Upgrade of ArcGIS Server 10.9.1 to 11.2 fails

1430
10
Jump to solution
02-11-2024 05:58 PM
Brian_Wilson
Occasional Contributor III

Suggestion solicited on how to actually make a Server upgrade work 10.9.1 to 11.2

Another failed Esri upgrade. This happens each time I do an upgrade. It's something new each time, keeps me on my toes. I have to work past all the bugs in the installers. Usually several. Usually I can refer to my notes for some of them, because they were not fixed in the intervening years. (Why would Esri fix old bugs when they are busy adding new ones??)

The upgrade of Portal and Portal Web Adaptor worked with only one major bug; "the username is longer than 20 characters". But I worked around that.

I then moved on with Server and it ran fine, finished, and launched the web browser. I can't go further than that because it fails to connect on port 6443. It's supposed to connect at https://localhost:6443/arcgis/manager/

I tried various and sundry URL's including localhost and hostname and various browsers including Firefox, Edge and Chrome. I tried connecting over the network from my desktop. (All behind a firewall and there are no reachability problems)

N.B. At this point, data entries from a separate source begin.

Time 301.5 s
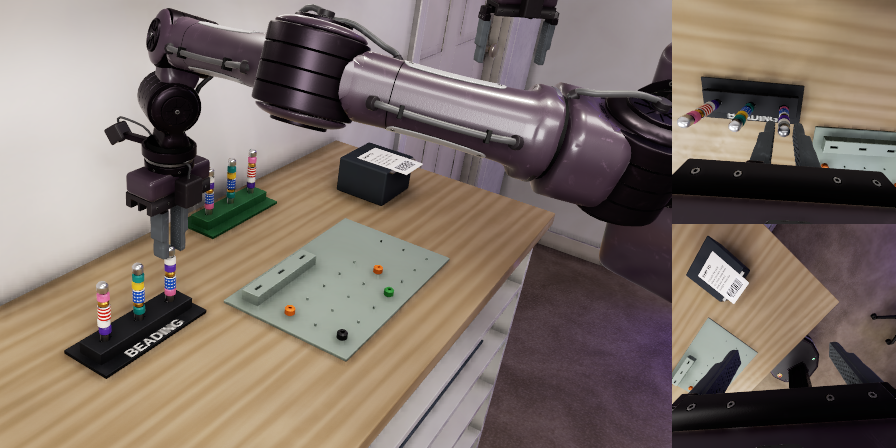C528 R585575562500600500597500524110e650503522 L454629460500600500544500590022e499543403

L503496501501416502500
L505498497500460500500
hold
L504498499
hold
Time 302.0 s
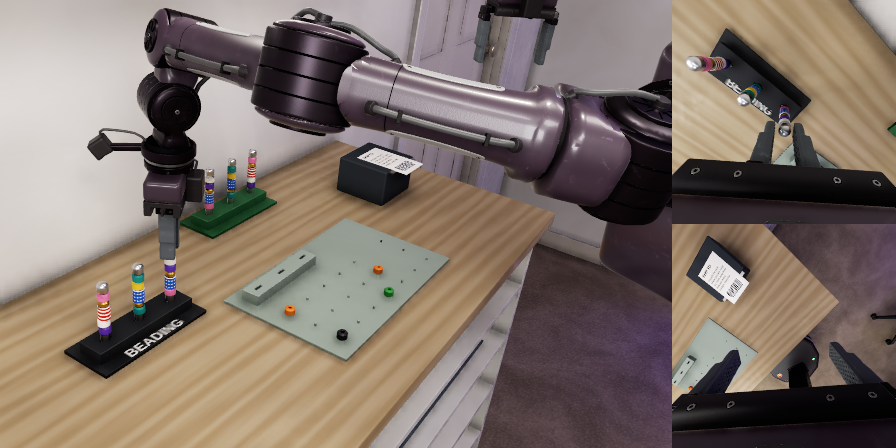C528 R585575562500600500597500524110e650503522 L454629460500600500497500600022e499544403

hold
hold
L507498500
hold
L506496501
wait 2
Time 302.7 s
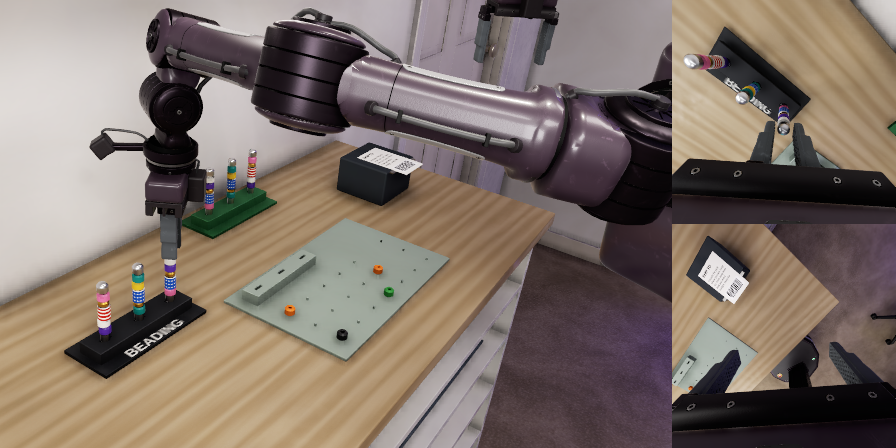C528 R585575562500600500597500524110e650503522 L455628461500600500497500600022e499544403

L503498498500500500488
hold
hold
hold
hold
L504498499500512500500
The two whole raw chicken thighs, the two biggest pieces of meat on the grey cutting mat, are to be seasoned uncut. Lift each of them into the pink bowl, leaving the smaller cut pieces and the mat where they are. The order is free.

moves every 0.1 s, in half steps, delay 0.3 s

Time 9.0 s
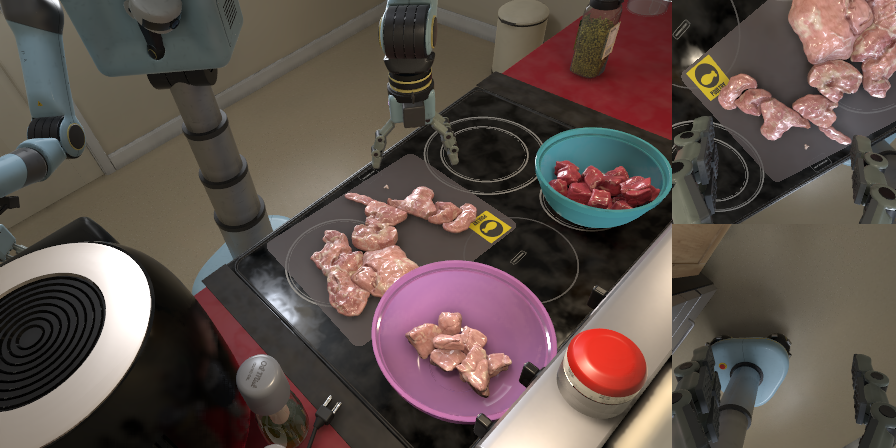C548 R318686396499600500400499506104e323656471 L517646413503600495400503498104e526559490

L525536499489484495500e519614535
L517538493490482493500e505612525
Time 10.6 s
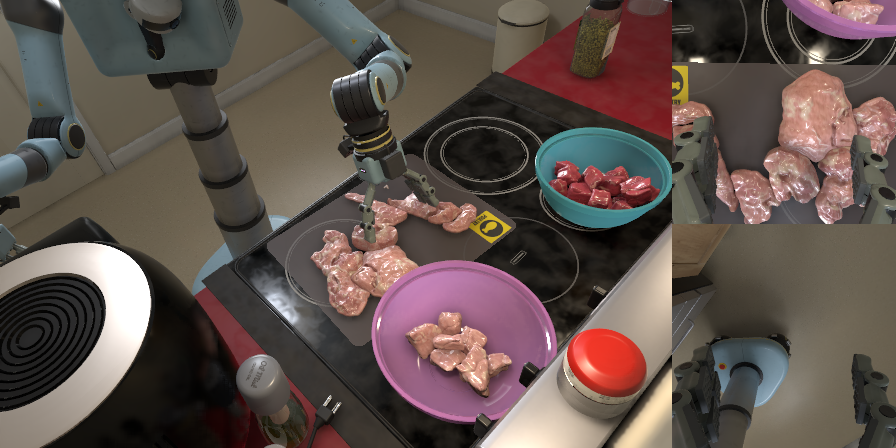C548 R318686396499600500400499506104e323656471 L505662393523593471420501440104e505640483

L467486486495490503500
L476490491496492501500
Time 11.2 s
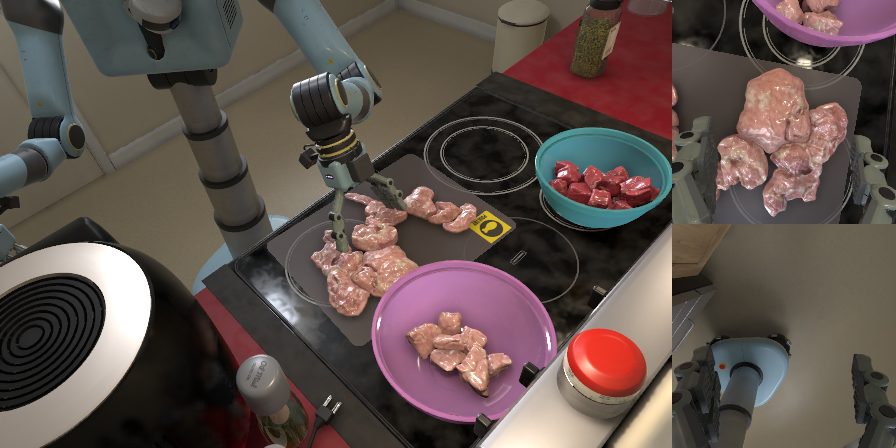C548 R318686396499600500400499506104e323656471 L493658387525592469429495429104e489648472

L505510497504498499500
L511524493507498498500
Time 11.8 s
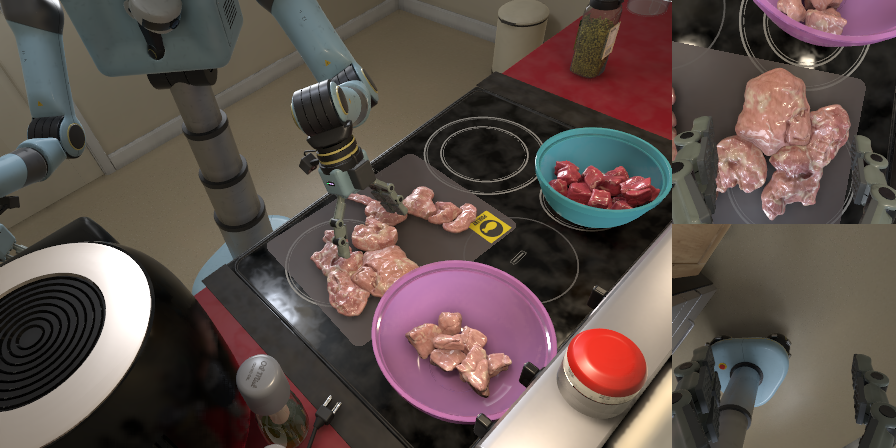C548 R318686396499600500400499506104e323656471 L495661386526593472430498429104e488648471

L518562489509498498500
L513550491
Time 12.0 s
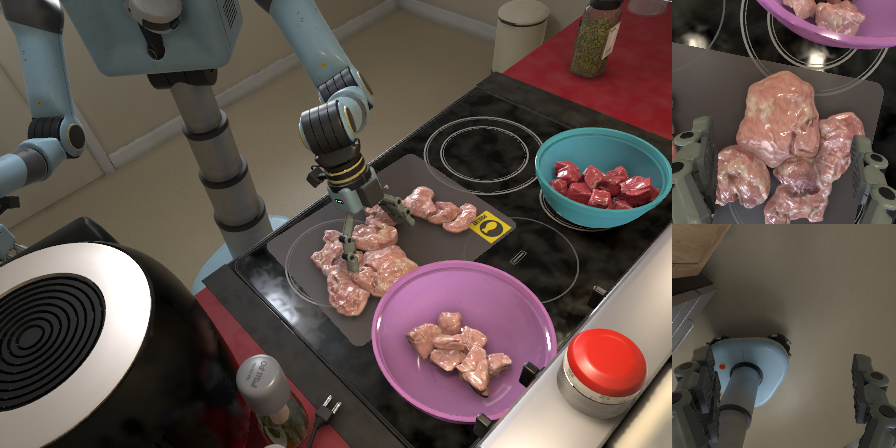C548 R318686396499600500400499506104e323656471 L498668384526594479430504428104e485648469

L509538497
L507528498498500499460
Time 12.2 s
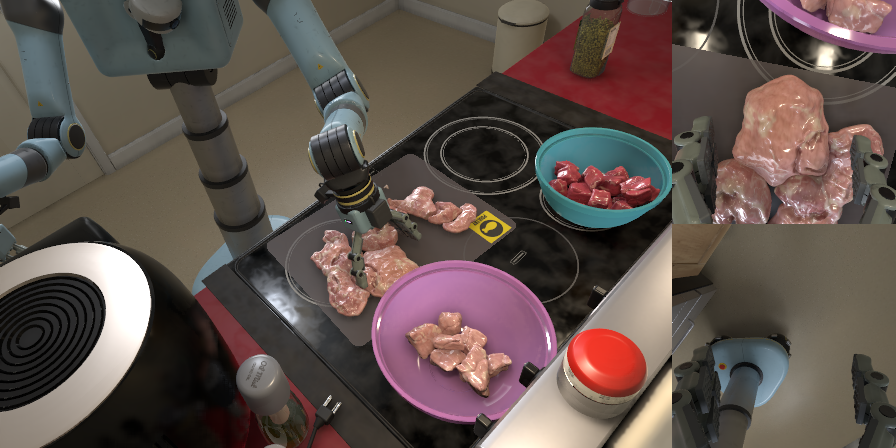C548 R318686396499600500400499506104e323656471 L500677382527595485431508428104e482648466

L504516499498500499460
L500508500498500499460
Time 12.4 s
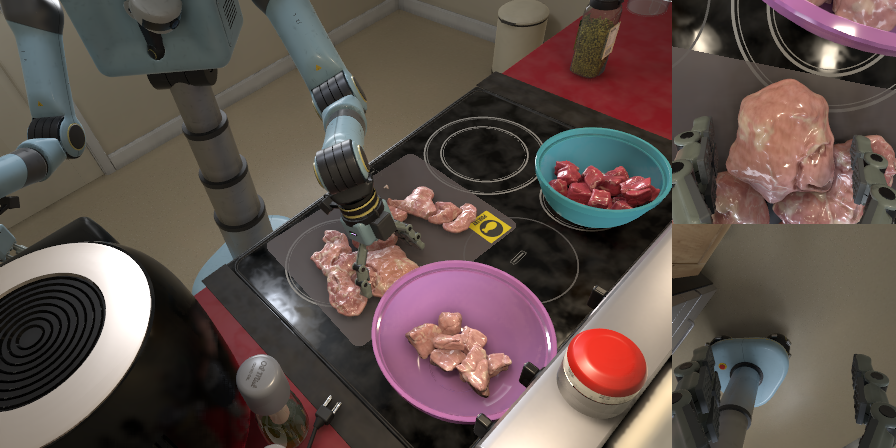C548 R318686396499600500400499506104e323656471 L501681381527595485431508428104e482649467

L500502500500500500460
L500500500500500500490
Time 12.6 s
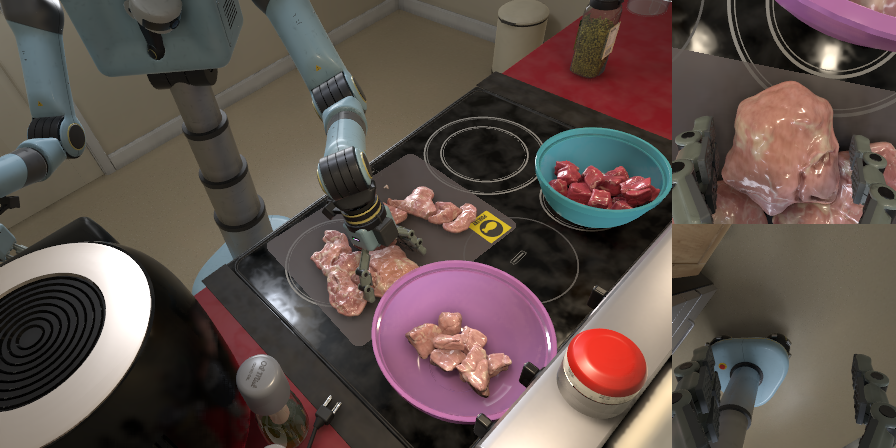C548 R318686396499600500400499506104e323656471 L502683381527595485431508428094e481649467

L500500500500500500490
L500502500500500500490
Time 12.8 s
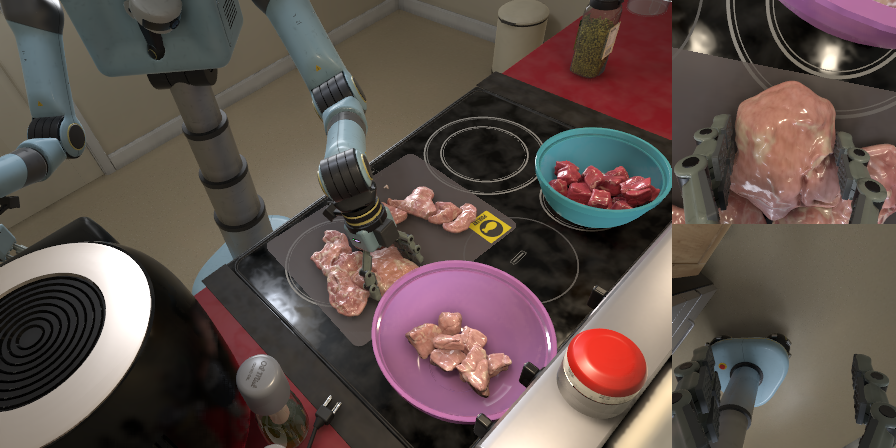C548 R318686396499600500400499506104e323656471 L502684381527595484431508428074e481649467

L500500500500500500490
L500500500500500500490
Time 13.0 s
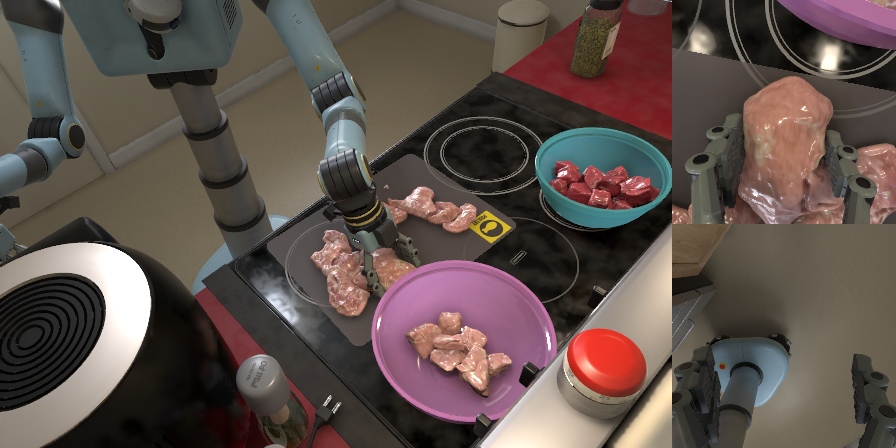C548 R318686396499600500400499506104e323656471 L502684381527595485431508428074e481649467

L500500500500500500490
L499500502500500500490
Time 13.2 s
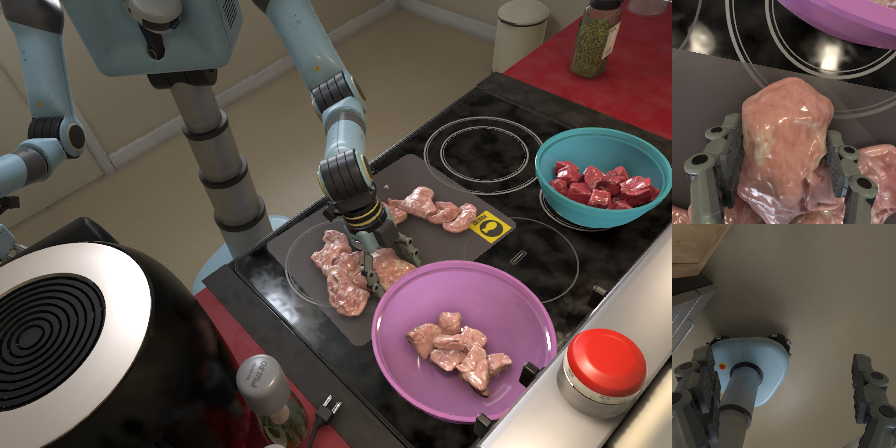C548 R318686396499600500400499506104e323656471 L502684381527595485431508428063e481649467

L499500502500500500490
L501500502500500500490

I checked logs and Event Viewer and I see no errors. The regular logs show nothing -- log messages show up in C:\Program Files\ArcGIS\Server\usr\logs\ instead of C:\arcgisserver\logs\ and I think that's what happens until the upgrade completes?  Here is a boring sample

<Msg time="2024-02-11T16:56:33,616" type="INFO" code="7720" source="Server" process="1224" thread="1" methodName="" machine="CC-GISSERVER.CLATSOP.CO.CLATSOP.OR.US" user="" elapsed="" requestID="">The cloud regions configuration file was deleted from this server machine. If you have other server machines in the site, please make sure that the file has been deleted from them as well.</Msg>
<Msg time="2024-02-11T16:56:49,987" type="INFO" code="9011" source="Rest" process="4420" thread="1" methodName="" machine="CC-GISSERVER.CLATSOP.CO.CLATSOP.OR.US" user="" elapsed="" requestID="">Application initialized.</Msg>
<Msg time="2024-02-11T16:56:49,987" type="INFO" code="9011" source="Rest" process="4420" thread="1" methodName="" machine="CC-GISSERVER.CLATSOP.CO.CLATSOP.OR.US" user="" elapsed="" requestID="">Application initialized.</Msg>
<Msg time="2024-02-11T16:56:50,592" type="INFO" code="30204" source="Admin" process="4420" thread="1" methodName="" machine="CC-GISSERVER.CLATSOP.CO.CLATSOP.OR.US" user="" elapsed="" requestID="">Webhook log: Webhooks app context initializing..</Msg>
<Msg time="2024-02-11T16:56:50,594" type="INFO" code="30204" source="Admin" process="4420" thread="1" methodName="" machine="CC-GISSERVER.CLATSOP.CO.CLATSOP.OR.US" user="" elapsed="" requestID="">Webhook log: Webhook processors initialization in progress...</Msg>
<Msg time="2024-02-11T16:56:50,594" type="INFO" code="30204" source="Admin" process="4420" thread="1" methodName="" machine="CC-GISSERVER.CLATSOP.CO.CLATSOP.OR.US" user="" elapsed="" requestID="">Webhook log: Starting webhook processors....</Msg>
<Msg time="2024-02-11T16:56:52,333" type="INFO" code="7702" source="Server" process="1224" thread="1" methodName="" machine="CC-GISSERVER.CLATSOP.CO.CLATSOP.OR.US" user="" elapsed="" requestID="">Web server started successfully.</Msg>

I found a suggestion regarding forcing the upgrade by going to https://cc-gisserver.clatsop.co.clatsop.or.us:6443/arcgis/admin/ but this is impossible because there is nothing running on port 6443

That article also mentioned the C:\arcgisserver\config-store\version.json -- it still says 10.9.1 which is depressing.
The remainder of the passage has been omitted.